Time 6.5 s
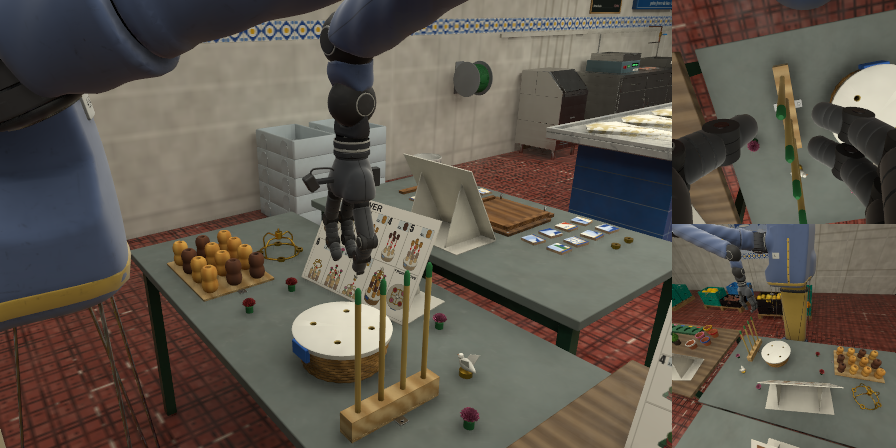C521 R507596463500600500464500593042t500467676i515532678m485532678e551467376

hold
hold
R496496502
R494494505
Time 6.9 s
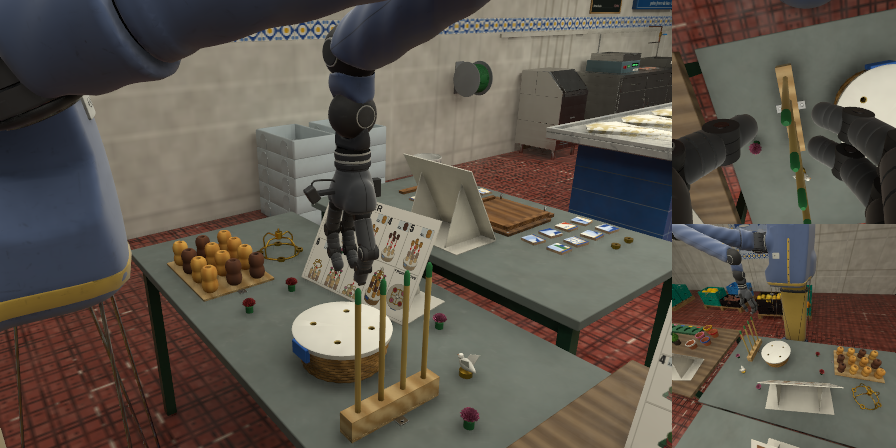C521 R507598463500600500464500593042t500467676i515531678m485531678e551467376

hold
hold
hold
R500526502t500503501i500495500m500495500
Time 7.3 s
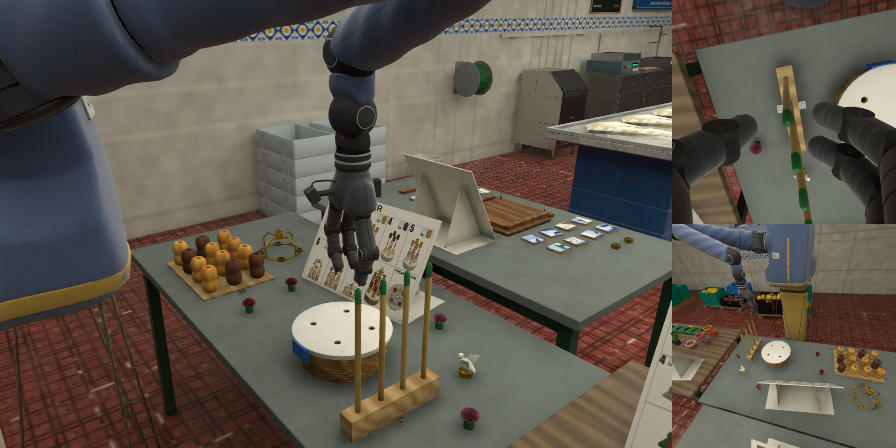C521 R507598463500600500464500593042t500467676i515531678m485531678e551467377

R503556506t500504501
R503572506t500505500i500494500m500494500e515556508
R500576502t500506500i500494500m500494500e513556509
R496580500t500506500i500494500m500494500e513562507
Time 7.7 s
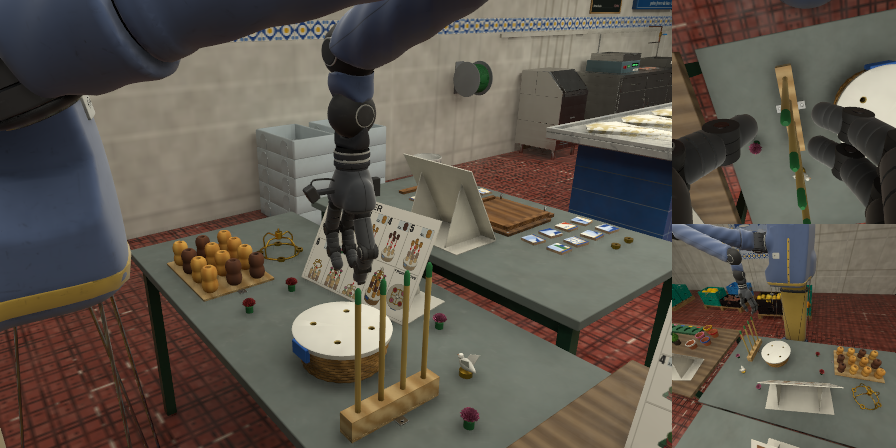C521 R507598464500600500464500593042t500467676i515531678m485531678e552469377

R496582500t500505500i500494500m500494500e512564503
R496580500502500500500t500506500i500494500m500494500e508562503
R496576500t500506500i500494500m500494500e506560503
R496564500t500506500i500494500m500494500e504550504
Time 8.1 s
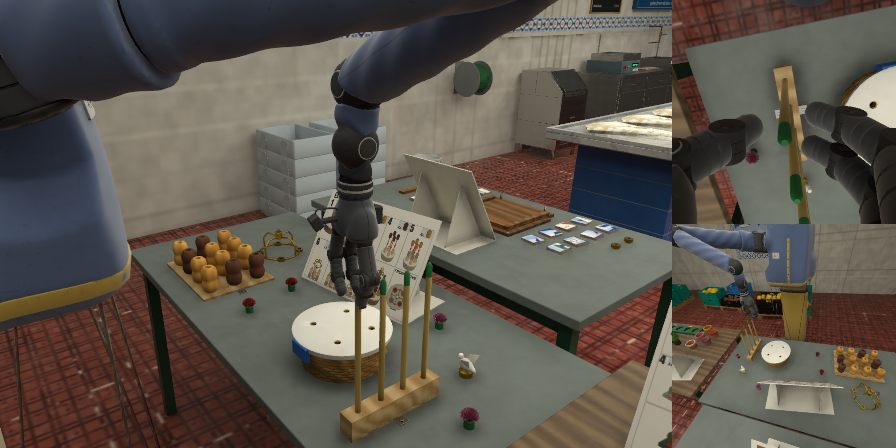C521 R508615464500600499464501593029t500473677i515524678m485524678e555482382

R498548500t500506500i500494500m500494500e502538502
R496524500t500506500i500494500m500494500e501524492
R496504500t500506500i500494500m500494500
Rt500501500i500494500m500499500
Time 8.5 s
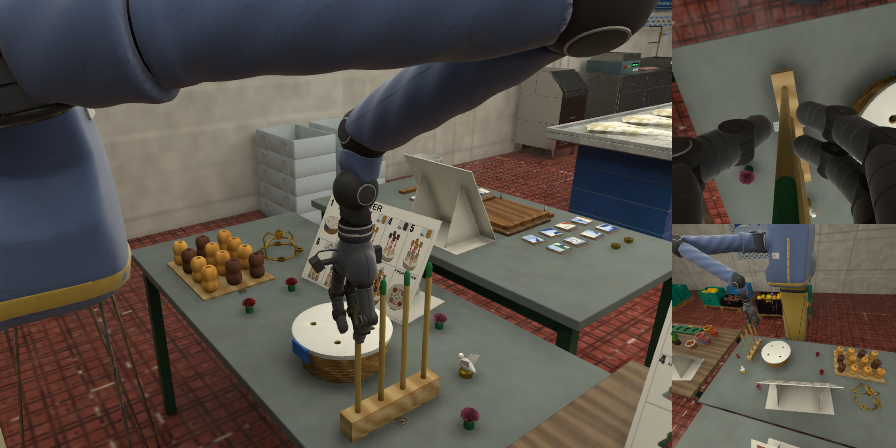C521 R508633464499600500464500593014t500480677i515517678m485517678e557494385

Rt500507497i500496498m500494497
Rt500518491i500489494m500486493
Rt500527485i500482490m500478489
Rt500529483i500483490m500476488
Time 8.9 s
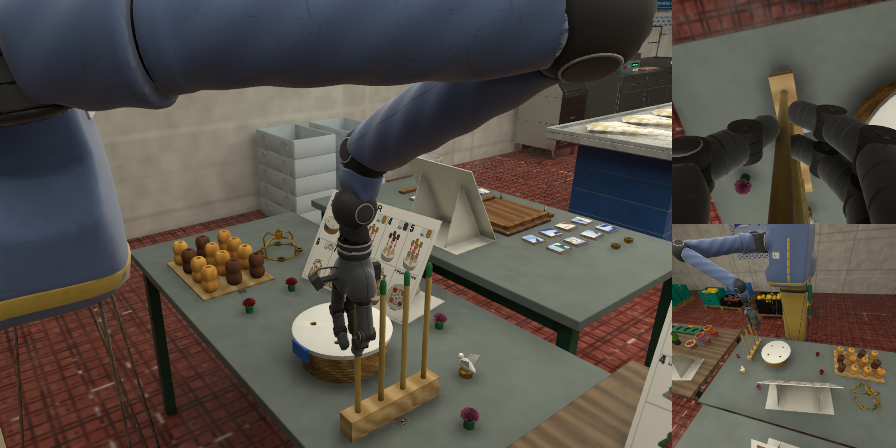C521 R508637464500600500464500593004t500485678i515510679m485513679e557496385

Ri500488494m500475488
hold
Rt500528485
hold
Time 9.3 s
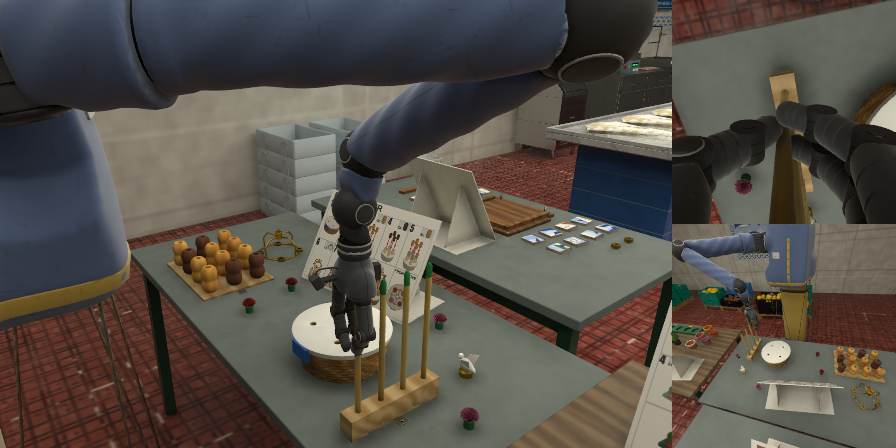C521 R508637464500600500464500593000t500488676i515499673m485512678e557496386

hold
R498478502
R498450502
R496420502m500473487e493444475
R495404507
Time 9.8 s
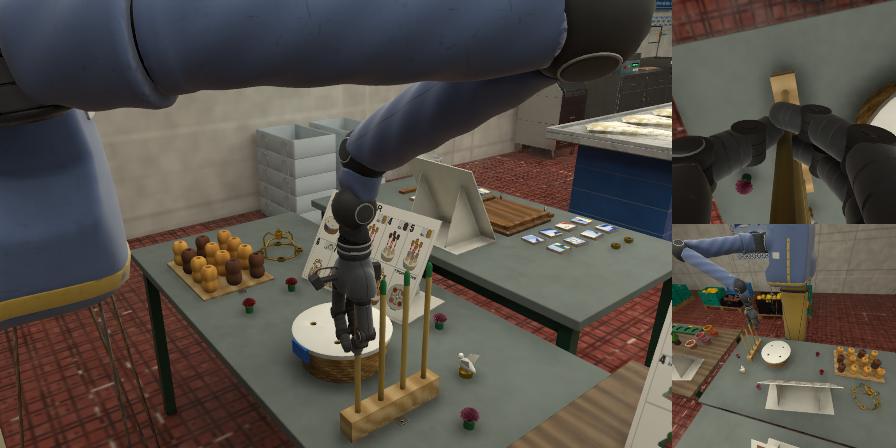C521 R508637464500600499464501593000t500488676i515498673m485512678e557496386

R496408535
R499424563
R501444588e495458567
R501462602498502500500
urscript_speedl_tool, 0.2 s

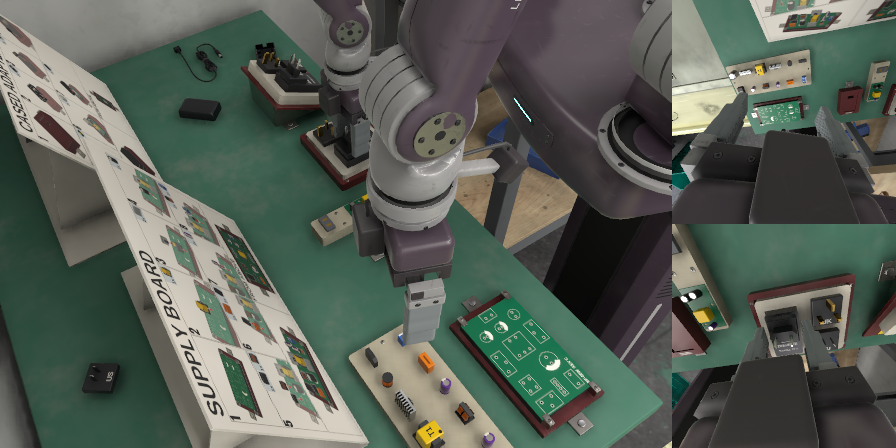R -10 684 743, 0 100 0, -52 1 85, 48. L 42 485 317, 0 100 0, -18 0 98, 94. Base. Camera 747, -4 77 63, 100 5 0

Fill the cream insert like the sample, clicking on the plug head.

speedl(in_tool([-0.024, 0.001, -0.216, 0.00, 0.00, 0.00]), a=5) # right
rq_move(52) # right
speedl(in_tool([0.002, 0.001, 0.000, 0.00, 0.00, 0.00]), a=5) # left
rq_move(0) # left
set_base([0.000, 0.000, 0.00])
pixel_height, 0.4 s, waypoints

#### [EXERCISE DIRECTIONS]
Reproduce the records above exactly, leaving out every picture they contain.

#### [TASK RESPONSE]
Time 6.5 s
C521 R507596463500600500464500593042t500467676i515532678m485532678e551467376

hold
hold
R496496502
R494494505
Time 6.9 s
C521 R507598463500600500464500593042t500467676i515531678m485531678e551467376

hold
hold
hold
R500526502t500503501i500495500m500495500
Time 7.3 s
C521 R507598463500600500464500593042t500467676i515531678m485531678e551467377

R503556506t500504501
R503572506t500505500i500494500m500494500e515556508
R500576502t500506500i500494500m500494500e513556509
R496580500t500506500i500494500m500494500e513562507
Time 7.7 s
C521 R507598464500600500464500593042t500467676i515531678m485531678e552469377

R496582500t500505500i500494500m500494500e512564503
R496580500502500500500t500506500i500494500m500494500e508562503
R496576500t500506500i500494500m500494500e506560503
R496564500t500506500i500494500m500494500e504550504
Time 8.1 s
C521 R508615464500600499464501593029t500473677i515524678m485524678e555482382

R498548500t500506500i500494500m500494500e502538502
R496524500t500506500i500494500m500494500e501524492
R496504500t500506500i500494500m500494500
Rt500501500i500494500m500499500
Time 8.5 s
C521 R508633464499600500464500593014t500480677i515517678m485517678e557494385

Rt500507497i500496498m500494497
Rt500518491i500489494m500486493
Rt500527485i500482490m500478489
Rt500529483i500483490m500476488
Time 8.9 s
C521 R508637464500600500464500593004t500485678i515510679m485513679e557496385

Ri500488494m500475488
hold
Rt500528485
hold
Time 9.3 s
C521 R508637464500600500464500593000t500488676i515499673m485512678e557496386

hold
R498478502
R498450502
R496420502m500473487e493444475
R495404507
Time 9.8 s
C521 R508637464500600499464501593000t500488676i515498673m485512678e557496386

R496408535
R499424563
R501444588e495458567
R501462602498502500500
urscript_speedl_tool, 0.2 s

R -10 684 743, 0 100 0, -52 1 85, 48. L 42 485 317, 0 100 0, -18 0 98, 94. Base. Camera 747, -4 77 63, 100 5 0

Fill the cream insert like the sample, clicking on the plug head.

speedl(in_tool([-0.024, 0.001, -0.216, 0.00, 0.00, 0.00]), a=5) # right
rq_move(52) # right
speedl(in_tool([0.002, 0.001, 0.000, 0.00, 0.00, 0.00]), a=5) # left
rq_move(0) # left
set_base([0.000, 0.000, 0.00])
pixel_height, 0.4 s, waypoints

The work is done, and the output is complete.